Consider a point $(r\cos\alpha, r\sin\alpha)$ in polar coordinates. If we take this point and reflect it over a line that makes an angle $\theta$ with the $x$ axis, what will the new point's angle be? The angle between the point and the reflection line is $\alpha - \theta.$ Reflecting this point over the line will mean the point is at the same angular distance from the line but on the opposite side. So the reflected point's angle becomes $2(\theta - \alpha) + \alpha = 2\theta - \alpha.$

Then if we reflected the point over the $x$ axis again the angle becomes $\alpha -2\theta.$

$[asy] size(230); real R = 2.8; real alpha = 65; real theta = 45; real tma = 2*theta - alpha; real amt = alpha - 2*theta; tma = (tma + 360) % 360; amt = (amt + 360) % 360; pair O = (0,0); draw((-R,0)--(R,0), gray(0.6)); draw((0,-R)--(0,R), gray(0.6)); label("$x$", (R,0), E); label("$y$", (0,R), N); draw(Circle(O,R), gray(0.8)); pair Ldir = dir(theta); draw((-R)*Ldir--(R)*Ldir, heavygray); label("line at $\theta$", 1.05*R*Ldir, dir(theta+15)); pair P = R*dir(alpha); pair P1 = R*dir(tma); pair P2 = R*dir(amt); draw(O--P, blue+1bp, Arrow); draw(O--P1, red+1bp, Arrow); draw(O--P2, green+1bp, Arrow); dot(P,blue); label("$P\ (\alpha)$", P, dir(alpha+20)); dot(P1,red); label("$P'\ (2\theta-\alpha)$", P1, dir(tma-20)); dot(P2,green); label("$P''\ (\alpha-2\theta)$", P2, dir(amt-20)); real rarc = 0.5*R; draw(arc(O, rarc, theta, alpha), dashed+blue); label("$\alpha - \theta$", 1.2*rarc*dir((alpha+theta)/2), dir((alpha+theta)/2)); [/asy]$

This essentially means that a reflection over the line forming an angle $\theta$ with the $x$ axis followed by a reflection over the $x$ axis is the same thing as a clockwise rotation by $2\theta^\circ.$

A counterclockwise rotation of $60^\circ$ is the same thing as a clockwise rotation of $300^\circ.$

So a counterclockwise rotation of $60^\circ$ is the same as a reflection over the line forming a $150$ degree angle with the $x$ axis, followed by a reflection over the $x$ axis. The equation of this line is $y = \tan60^\circ \cdot x = \sqrt{3}x.$ The reflection over the $x$ axis makes it $y = -\sqrt{3}x.$ This means that the point lying on this line and the original parabola must be the intersection of the new and original images since it won't change position with the rotation.

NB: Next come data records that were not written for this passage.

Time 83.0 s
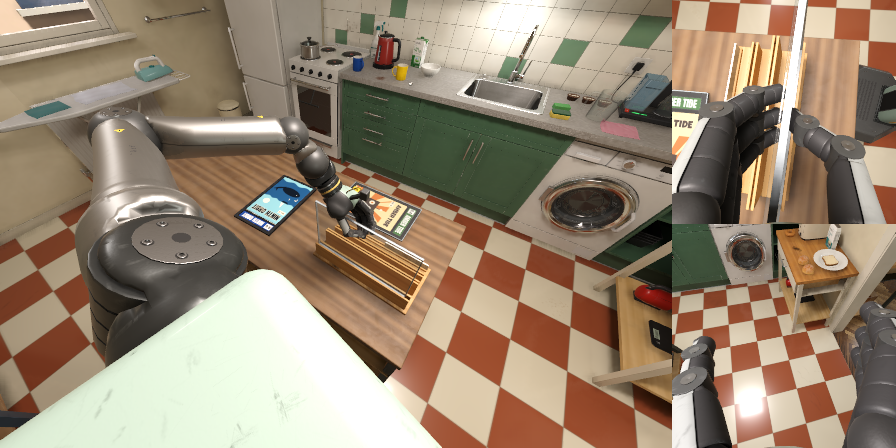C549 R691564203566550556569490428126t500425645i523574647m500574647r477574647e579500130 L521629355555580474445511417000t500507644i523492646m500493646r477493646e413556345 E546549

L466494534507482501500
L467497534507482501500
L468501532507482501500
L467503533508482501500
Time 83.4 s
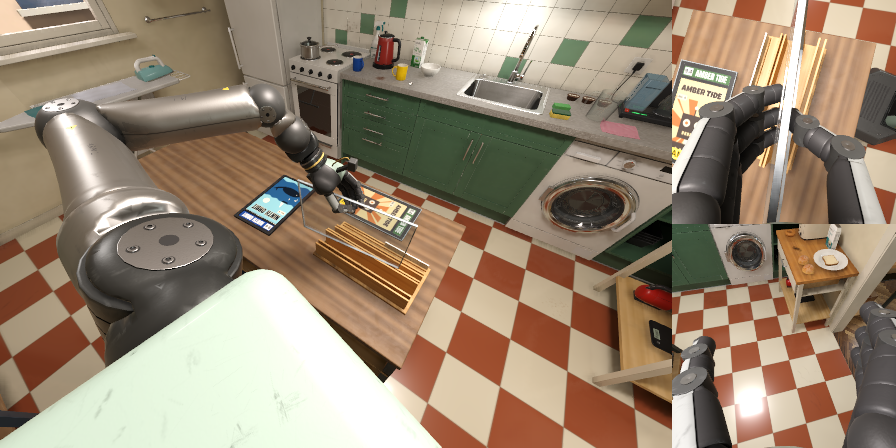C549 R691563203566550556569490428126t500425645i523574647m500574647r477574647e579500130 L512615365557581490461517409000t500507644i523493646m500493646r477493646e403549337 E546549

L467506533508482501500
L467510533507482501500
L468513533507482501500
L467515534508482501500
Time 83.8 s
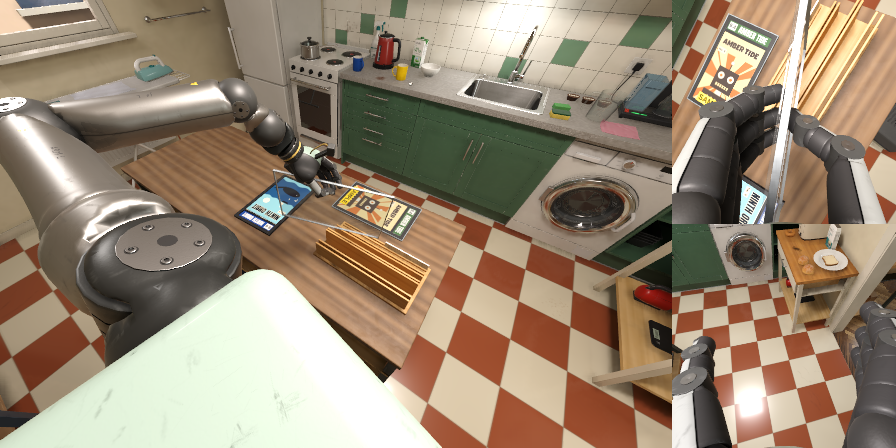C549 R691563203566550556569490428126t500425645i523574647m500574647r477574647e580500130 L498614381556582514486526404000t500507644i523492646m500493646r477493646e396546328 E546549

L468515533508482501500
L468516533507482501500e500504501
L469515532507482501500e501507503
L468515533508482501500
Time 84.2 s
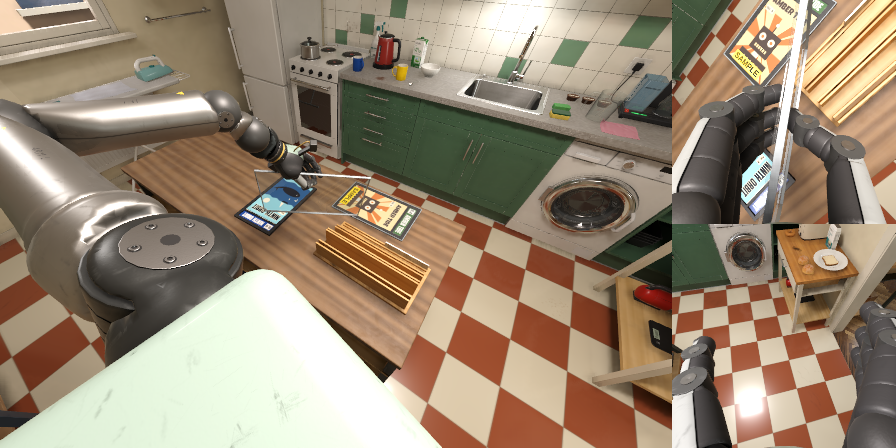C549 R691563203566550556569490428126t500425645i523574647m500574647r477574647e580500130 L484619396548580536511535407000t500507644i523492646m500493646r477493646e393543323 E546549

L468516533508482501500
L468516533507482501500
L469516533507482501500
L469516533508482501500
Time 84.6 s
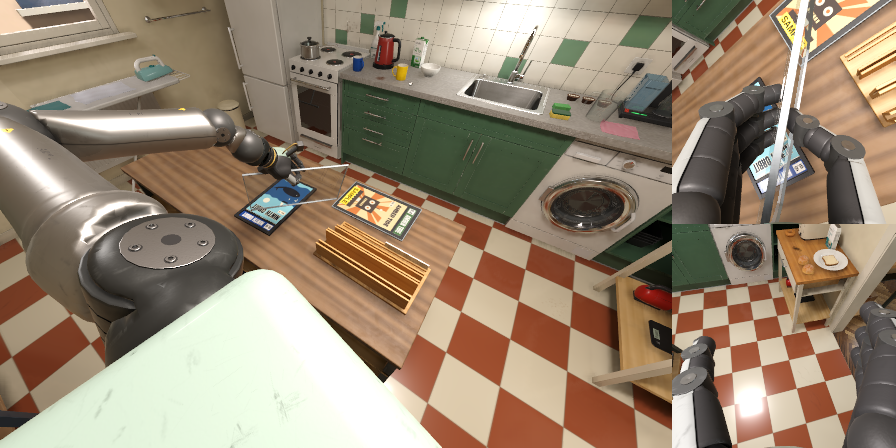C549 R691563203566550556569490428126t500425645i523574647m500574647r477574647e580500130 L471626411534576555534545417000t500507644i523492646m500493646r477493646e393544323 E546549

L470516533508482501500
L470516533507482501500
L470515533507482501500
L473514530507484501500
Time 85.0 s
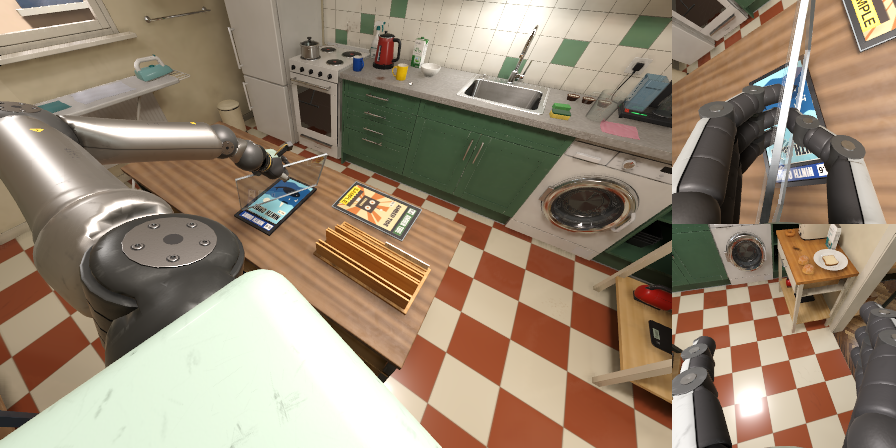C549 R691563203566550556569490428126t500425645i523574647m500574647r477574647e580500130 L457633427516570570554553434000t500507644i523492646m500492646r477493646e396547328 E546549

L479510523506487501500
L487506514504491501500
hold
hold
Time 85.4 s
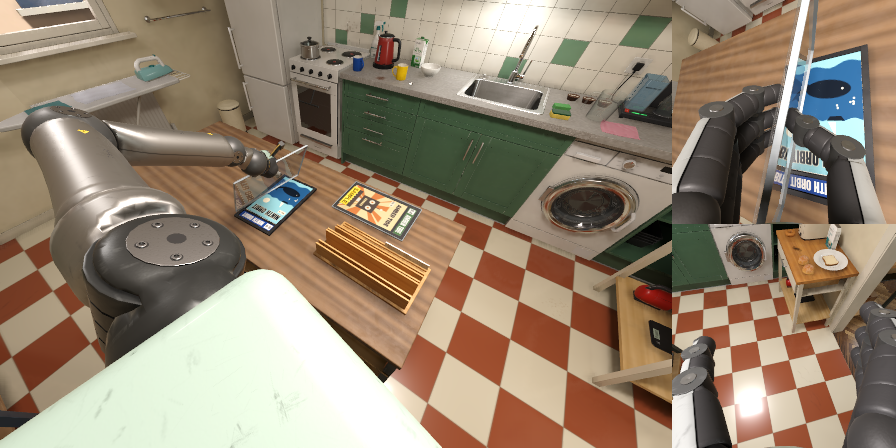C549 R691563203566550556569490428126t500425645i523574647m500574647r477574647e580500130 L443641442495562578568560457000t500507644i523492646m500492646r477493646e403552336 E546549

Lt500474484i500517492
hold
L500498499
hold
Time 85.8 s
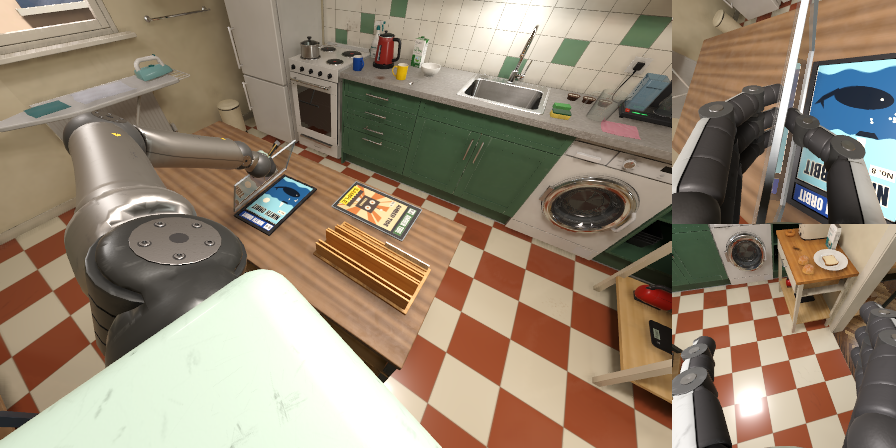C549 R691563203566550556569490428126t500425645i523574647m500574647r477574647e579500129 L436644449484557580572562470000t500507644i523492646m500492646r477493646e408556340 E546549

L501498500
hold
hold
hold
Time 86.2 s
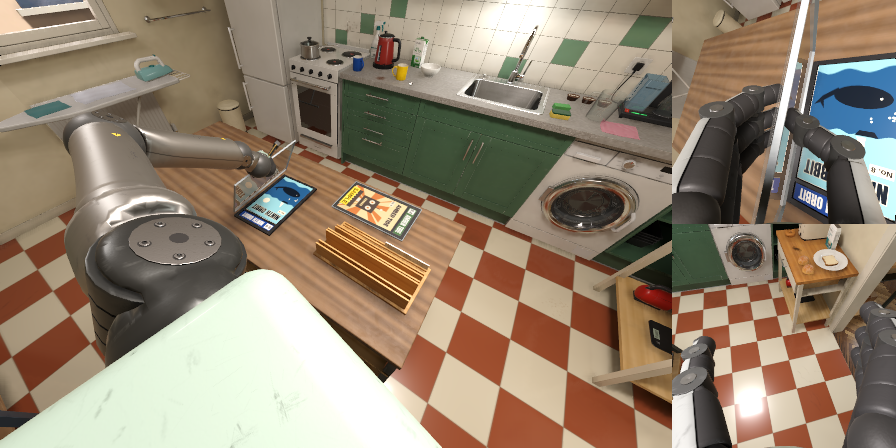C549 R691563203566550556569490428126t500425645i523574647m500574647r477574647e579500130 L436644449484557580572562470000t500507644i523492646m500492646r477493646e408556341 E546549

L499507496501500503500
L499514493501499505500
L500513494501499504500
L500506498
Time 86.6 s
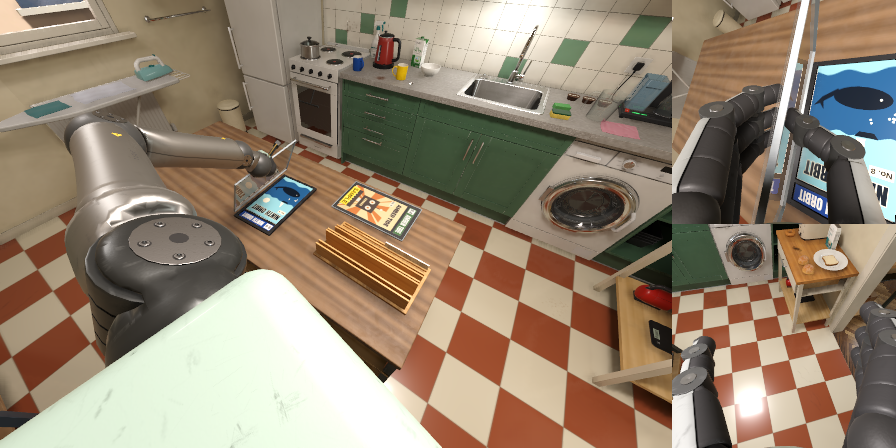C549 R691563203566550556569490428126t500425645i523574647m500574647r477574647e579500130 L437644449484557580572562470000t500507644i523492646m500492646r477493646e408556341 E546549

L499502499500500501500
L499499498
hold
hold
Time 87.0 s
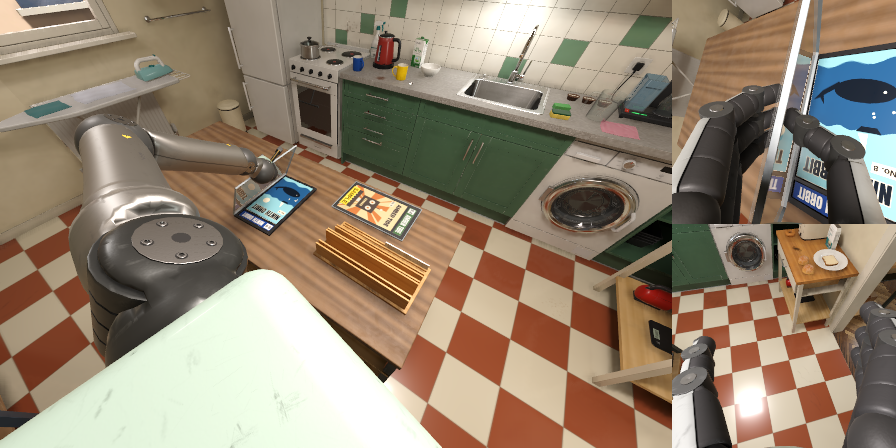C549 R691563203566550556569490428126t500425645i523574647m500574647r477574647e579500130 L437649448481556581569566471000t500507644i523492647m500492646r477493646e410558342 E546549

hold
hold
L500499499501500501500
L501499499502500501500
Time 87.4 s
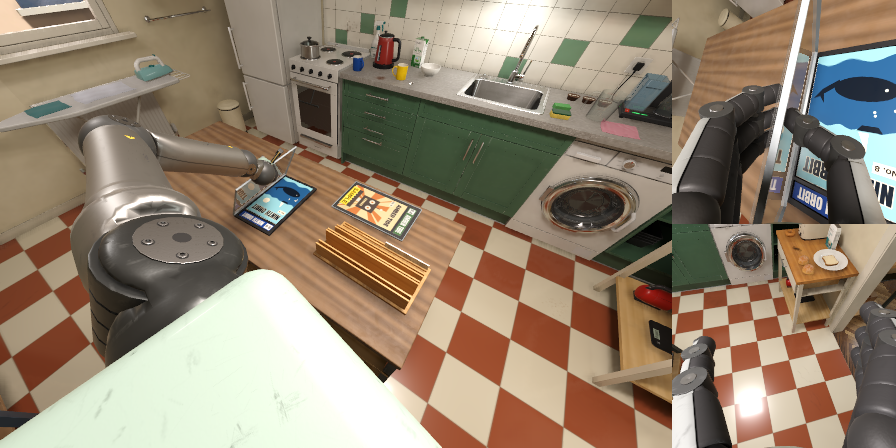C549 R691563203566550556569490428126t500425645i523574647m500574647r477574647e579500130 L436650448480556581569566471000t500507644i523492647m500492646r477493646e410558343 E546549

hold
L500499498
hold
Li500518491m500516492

We substitute $y = x^2 - 4:$ $x^2 - 4 = -\sqrt{3}x$ $x = \frac{-\sqrt{3} + \sqrt{19}}{2}.$

Then $y = (\frac{-\sqrt{3} + \sqrt{19}}{2})^2 - 4 = \frac{3 - \sqrt{57}}{2}.$ $57 + 3 + 2 = \boxed{62}.$

~grogg007, ~mathkiddus

Solution 2 (Similar to Solution 1)

Note that this question is equivalent to finding a point $B$ in the fourth quadrant, such that when a point $A$ on the graph of $y = x^2 - 4$ is rotated $60^\circ$ counterclockwise around the origin, it lands on $B$ , which is also on the graph.

The first thing to note is that point $A$ and $B$ must be equidistant to the origin. If we express the coordinates of $A$ as $(a, b)$, and the coordinates of $B$ as $(x, y)$, we have:

$\|OA\|$ = $\|OB\|$

Which means that:

$\sqrt{a^2 + b^2} = \sqrt{x^2 + y^2}$

Since $b = a^2 - 4$ and $y = x^2 - 4$ , we have $a^2 = b + 4$ and $x^2 = y + 4$ , substituting this into the previous equation and squaring both sides yields:

$2a^2 + 4 = 2x^2 + 4$

Meaning that $a^2 = x^2$, since $A$ and $B$ clearly cannot coincide, we must have $a = -x$, since $y = x^2 - 4$ is an even function, this means that point $A$ and $B$ are just reflections of each other over the y axis. The angle between $\overline{OA}$ and $\overline{OB}$ is $60^\circ$ and $A$ and $B$ is symmetrical, the y axis should bisect the angle \angle AOB, i.e., the angle between $\overline{OB}$ and the y axis is:

$\frac{60^\circ}{2} = 30^\circ$

Therefore the point $B$ must lie on the line $y = -\sqrt{3}x$

We have:

$\begin{cases}y = x^2 - 4 \\ y = -\sqrt{3}x \end{cases}$

$x^2 - 4 = -\sqrt{3}x$

Using the quadratic formula and keeping in mind that the x value is positive (since $B$ is in the fourth quadrant) yields $ x = \frac{\sqrt{19} - \sqrt{3}}{2} $.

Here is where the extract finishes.